Dir. Rebekah McKendry (2023)
A group of recent high school graduates (and their new intern) who run a YouTube channel debunking urban legends come across one that may very well be real.
Made popular by the tragic story of Elisa Lam, the young girl who went missing after playing along with a relatively unknown-at-the-time urban legend ritual and who was later found dead in a water tank on the roof of the hotel in which she played. It's a scary story, one with numerous online theories that attempt to explain the girl's death: was she the victim of some evil being that feeds off of people who play the Elevator Game? Did she have some sort of psychotic break that caused her to attempt to climb into the water tank and get trapped inside? Was she just straight-up murdered and hidden inside the tank in an attempt to get away with the crime? We may never know the answer to the Elisa Lam mystery, but Rebekah McKendry's new film does a great job of exploring the game behind the scary stories and providing an excellent explanation of the ins and outs of the ritual's mythos.
YouTubers Izzy (Madison MacIsaac), Chloe (Verity Marks), Kris (Alec Carlos), and Matty (Nazariy Demkowicz) run a popular channel in which they try to debunk various urban legends. When the channel's sponsor threatens to pull out, they are forced to take the suggestion of their new intern Ryan (Gino Anania) and play the Elevator Game at a local hotel. Naturally, things go awry, and the 5th Floor Woman begins to stalk the group because they did not close the door that allowed her into our world. When Ryan reveals his true intentions, the group is left in disarray as they cope with new information. And, of course, the terrifying 5th Floor Woman.
I'm a big fan of Rebekah McKendry as both a director and a producer. I've previously reviewed her stellar Shudder exclusive Glorious, a wonderfully deranged Lovecraftian story that takes place entirely in a rest stop bathroom and contains an elder God on the other side of a gloryhole. While Elevator Game never reaches those heights of insanity, it's a much scarier film more devoted to supernatural horror and creepy-as-hell urban legends.
And it is, in fact, legitimately scary at times. There were several moments that elicited an audible "oh fuck" from me, a badge of honor that very few films attain. There are a few cheap jump scares, of course, but also some atmospheric chills and some decent humor (once the more annoying characters are killed off). It's clever filmmaking, explaining some of the more nuanced parts of the legend in satisfying and realistic ways. It's rare that a film like this, dealing with a legend that actually exists in the real world, pays the type of respect that McKendry does in this one. As a huge fan of urban legends and the unique cultural history behind them, I appreciated that she was devoted as much to the legend itself as she was to the rest of the film.

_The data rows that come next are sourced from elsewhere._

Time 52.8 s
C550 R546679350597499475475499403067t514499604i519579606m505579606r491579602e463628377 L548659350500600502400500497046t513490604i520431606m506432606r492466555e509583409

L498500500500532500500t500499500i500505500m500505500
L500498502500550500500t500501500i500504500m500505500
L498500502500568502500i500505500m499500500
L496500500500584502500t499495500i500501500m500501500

My webmistress, The Morrigan, believes wholeheartedly in the Elevator Game, and she wasn't as scared as she thought she'd be by the film. Me? I nearly shit my pants the first time we say the 5th Floor Woman work her magic. And you know what? The Elevator Game is culturally relevant as well. You shouldn't talk to people on elevators. Just mind your business and get off at your floor. Don't look at me, I'm not here. This is each of our individual trips up and down inside a tiny metal box, we aren't friends. That's why they play the music, so you can sing along in your head and leave me the fuck alone.
Who this movie is for: Teen horror fans, Horror comedy lovers, Urban legend appreciators
Bottom line: While I was a little disappointed in the initial setup of the film and felt like a few members of the cast could've done a better job (though they did play annoying teenagers particularly well), once the first couple of kills are out of the way the movie really picks up steam. There are several genuinely scary scenes, and the humor picks up in earnest, especially from Matty (Demkowicz). If you're down for a relatively standard teen horror with some hair-raising scenes, I would definitely recommend checking this one out when it comes to Shudder on September 15th.